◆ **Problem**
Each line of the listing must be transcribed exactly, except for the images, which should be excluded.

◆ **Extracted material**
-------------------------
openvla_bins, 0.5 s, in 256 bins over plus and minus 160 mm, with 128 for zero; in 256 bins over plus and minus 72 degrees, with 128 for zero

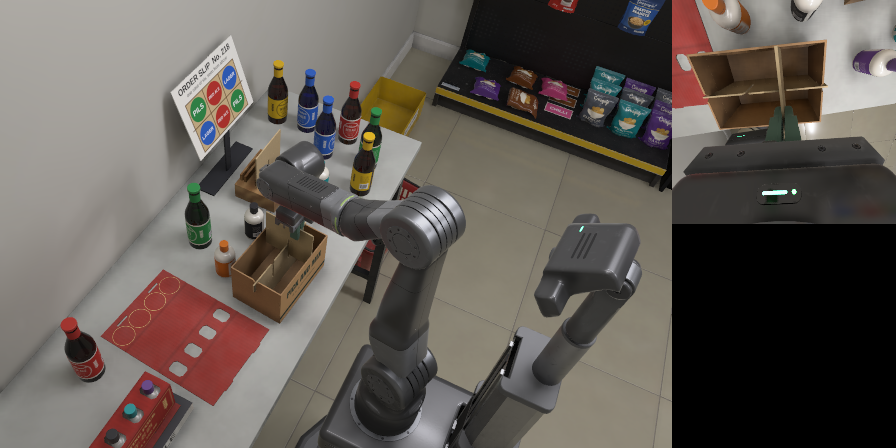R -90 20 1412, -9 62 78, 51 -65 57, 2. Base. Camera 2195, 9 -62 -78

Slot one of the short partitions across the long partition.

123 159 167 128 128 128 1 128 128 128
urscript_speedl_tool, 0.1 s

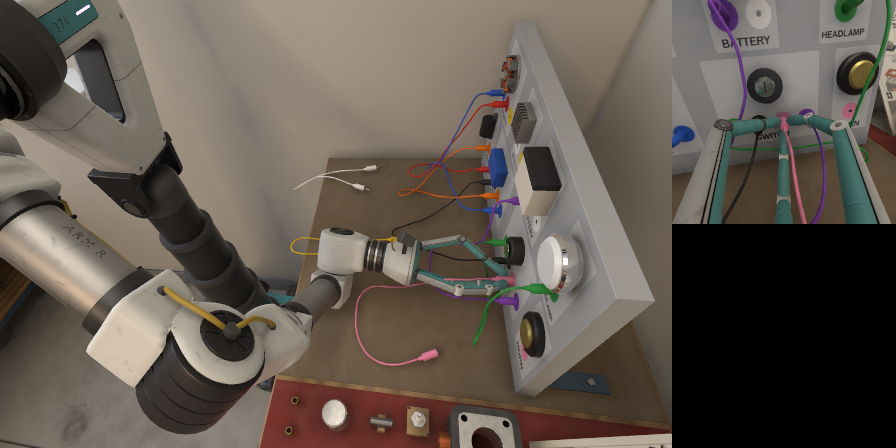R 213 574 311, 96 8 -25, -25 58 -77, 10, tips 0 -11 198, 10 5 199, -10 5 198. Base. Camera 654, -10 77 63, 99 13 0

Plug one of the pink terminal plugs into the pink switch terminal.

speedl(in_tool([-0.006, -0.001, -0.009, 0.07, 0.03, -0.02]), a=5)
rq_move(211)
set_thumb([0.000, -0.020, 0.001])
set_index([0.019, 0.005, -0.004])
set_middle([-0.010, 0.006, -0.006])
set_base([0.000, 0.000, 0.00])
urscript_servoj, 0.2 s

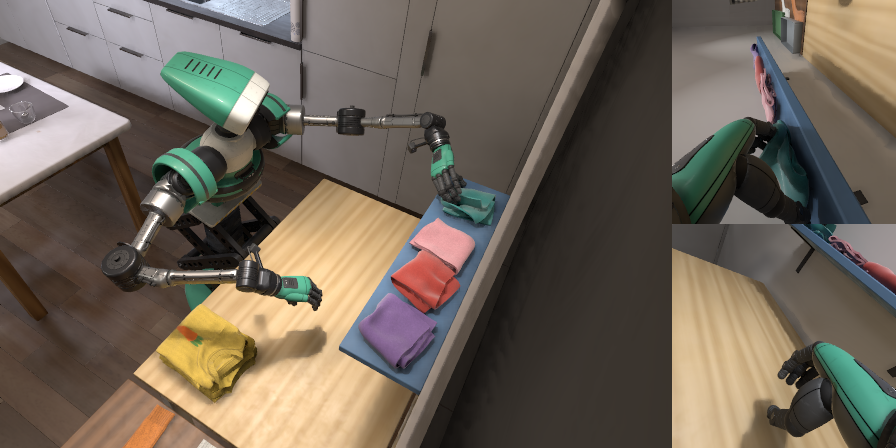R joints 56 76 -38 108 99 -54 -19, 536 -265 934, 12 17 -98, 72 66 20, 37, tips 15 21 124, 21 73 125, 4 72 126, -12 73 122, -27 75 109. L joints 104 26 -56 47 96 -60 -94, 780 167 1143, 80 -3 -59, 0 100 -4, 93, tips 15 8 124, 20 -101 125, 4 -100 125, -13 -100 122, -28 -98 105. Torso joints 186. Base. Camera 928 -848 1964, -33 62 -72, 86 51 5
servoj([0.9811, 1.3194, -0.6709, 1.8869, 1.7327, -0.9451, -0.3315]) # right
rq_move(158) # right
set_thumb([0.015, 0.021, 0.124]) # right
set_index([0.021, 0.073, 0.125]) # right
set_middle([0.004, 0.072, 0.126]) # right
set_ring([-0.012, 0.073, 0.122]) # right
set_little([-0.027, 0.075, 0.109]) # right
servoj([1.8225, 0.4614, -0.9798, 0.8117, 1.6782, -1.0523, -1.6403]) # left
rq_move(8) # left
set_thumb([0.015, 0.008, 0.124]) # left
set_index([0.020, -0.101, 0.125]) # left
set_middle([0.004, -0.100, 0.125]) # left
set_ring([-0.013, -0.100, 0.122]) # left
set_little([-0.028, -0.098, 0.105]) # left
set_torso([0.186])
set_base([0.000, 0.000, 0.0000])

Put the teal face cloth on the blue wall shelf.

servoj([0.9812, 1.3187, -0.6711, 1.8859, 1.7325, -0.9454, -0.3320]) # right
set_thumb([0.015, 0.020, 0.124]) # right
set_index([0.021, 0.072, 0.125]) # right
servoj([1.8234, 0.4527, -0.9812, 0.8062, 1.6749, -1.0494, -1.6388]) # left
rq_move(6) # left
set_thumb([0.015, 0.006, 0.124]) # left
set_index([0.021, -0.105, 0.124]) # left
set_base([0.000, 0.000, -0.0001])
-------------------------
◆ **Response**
openvla_bins, 0.5 s, in 256 bins over plus and minus 160 mm, with 128 for zero; in 256 bins over plus and minus 72 degrees, with 128 for zero

R -90 20 1412, -9 62 78, 51 -65 57, 2. Base. Camera 2195, 9 -62 -78

Slot one of the short partitions across the long partition.

123 159 167 128 128 128 1 128 128 128
urscript_speedl_tool, 0.1 s

R 213 574 311, 96 8 -25, -25 58 -77, 10, tips 0 -11 198, 10 5 199, -10 5 198. Base. Camera 654, -10 77 63, 99 13 0

Plug one of the pink terminal plugs into the pink switch terminal.

speedl(in_tool([-0.006, -0.001, -0.009, 0.07, 0.03, -0.02]), a=5)
rq_move(211)
set_thumb([0.000, -0.020, 0.001])
set_index([0.019, 0.005, -0.004])
set_middle([-0.010, 0.006, -0.006])
set_base([0.000, 0.000, 0.00])
urscript_servoj, 0.2 s

R joints 56 76 -38 108 99 -54 -19, 536 -265 934, 12 17 -98, 72 66 20, 37, tips 15 21 124, 21 73 125, 4 72 126, -12 73 122, -27 75 109. L joints 104 26 -56 47 96 -60 -94, 780 167 1143, 80 -3 -59, 0 100 -4, 93, tips 15 8 124, 20 -101 125, 4 -100 125, -13 -100 122, -28 -98 105. Torso joints 186. Base. Camera 928 -848 1964, -33 62 -72, 86 51 5
servoj([0.9811, 1.3194, -0.6709, 1.8869, 1.7327, -0.9451, -0.3315]) # right
rq_move(158) # right
set_thumb([0.015, 0.021, 0.124]) # right
set_index([0.021, 0.073, 0.125]) # right
set_middle([0.004, 0.072, 0.126]) # right
set_ring([-0.012, 0.073, 0.122]) # right
set_little([-0.027, 0.075, 0.109]) # right
servoj([1.8225, 0.4614, -0.9798, 0.8117, 1.6782, -1.0523, -1.6403]) # left
rq_move(8) # left
set_thumb([0.015, 0.008, 0.124]) # left
set_index([0.020, -0.101, 0.125]) # left
set_middle([0.004, -0.100, 0.125]) # left
set_ring([-0.013, -0.100, 0.122]) # left
set_little([-0.028, -0.098, 0.105]) # left
set_torso([0.186])
set_base([0.000, 0.000, 0.0000])

Put the teal face cloth on the blue wall shelf.

servoj([0.9812, 1.3187, -0.6711, 1.8859, 1.7325, -0.9454, -0.3320]) # right
set_thumb([0.015, 0.020, 0.124]) # right
set_index([0.021, 0.072, 0.125]) # right
servoj([1.8234, 0.4527, -0.9812, 0.8062, 1.6749, -1.0494, -1.6388]) # left
rq_move(6) # left
set_thumb([0.015, 0.006, 0.124]) # left
set_index([0.021, -0.105, 0.124]) # left
set_base([0.000, 0.000, -0.0001])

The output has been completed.